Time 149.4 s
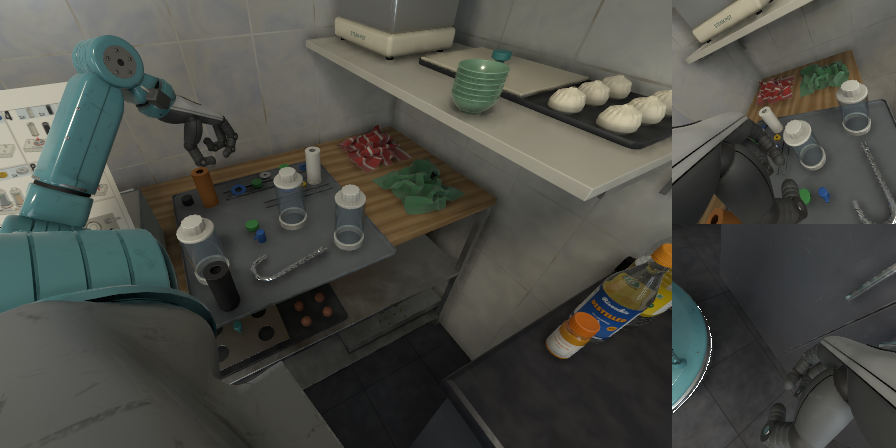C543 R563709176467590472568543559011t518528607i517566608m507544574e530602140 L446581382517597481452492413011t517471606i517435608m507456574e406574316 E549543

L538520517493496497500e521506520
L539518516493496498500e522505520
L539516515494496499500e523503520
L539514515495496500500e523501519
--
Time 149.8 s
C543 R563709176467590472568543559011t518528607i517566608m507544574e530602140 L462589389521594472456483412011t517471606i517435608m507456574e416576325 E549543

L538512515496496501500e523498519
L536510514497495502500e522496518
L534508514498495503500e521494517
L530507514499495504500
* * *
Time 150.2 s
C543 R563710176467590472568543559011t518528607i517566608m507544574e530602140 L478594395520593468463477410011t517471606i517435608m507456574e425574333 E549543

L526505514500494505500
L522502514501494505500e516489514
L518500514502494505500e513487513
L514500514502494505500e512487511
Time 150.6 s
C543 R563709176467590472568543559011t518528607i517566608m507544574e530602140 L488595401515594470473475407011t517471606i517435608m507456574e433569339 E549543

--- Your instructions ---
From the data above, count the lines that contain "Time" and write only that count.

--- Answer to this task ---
4